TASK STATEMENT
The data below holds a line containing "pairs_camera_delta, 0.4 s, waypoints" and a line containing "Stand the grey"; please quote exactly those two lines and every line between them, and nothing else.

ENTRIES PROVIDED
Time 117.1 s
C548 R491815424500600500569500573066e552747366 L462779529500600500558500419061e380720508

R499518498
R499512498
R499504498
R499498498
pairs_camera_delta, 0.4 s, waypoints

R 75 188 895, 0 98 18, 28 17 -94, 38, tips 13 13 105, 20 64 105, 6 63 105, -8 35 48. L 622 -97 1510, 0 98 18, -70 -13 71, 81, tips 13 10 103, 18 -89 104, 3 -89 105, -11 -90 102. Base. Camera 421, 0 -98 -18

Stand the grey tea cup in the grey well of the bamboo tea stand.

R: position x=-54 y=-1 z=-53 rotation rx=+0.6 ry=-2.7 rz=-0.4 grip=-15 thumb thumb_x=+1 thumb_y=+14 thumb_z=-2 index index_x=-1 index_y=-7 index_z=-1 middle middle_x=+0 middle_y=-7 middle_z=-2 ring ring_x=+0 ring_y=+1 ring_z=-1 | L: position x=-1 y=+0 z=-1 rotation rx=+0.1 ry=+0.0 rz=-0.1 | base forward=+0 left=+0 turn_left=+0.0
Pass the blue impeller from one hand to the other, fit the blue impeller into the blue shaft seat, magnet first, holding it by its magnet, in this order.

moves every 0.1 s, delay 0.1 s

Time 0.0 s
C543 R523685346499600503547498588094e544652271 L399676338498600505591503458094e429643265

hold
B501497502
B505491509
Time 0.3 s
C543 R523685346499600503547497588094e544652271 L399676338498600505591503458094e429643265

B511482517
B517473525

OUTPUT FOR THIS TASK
pairs_camera_delta, 0.4 s, waypoints

R 75 188 895, 0 98 18, 28 17 -94, 38, tips 13 13 105, 20 64 105, 6 63 105, -8 35 48. L 622 -97 1510, 0 98 18, -70 -13 71, 81, tips 13 10 103, 18 -89 104, 3 -89 105, -11 -90 102. Base. Camera 421, 0 -98 -18

Stand the grey tea cup in the grey well of the bamboo tea stand.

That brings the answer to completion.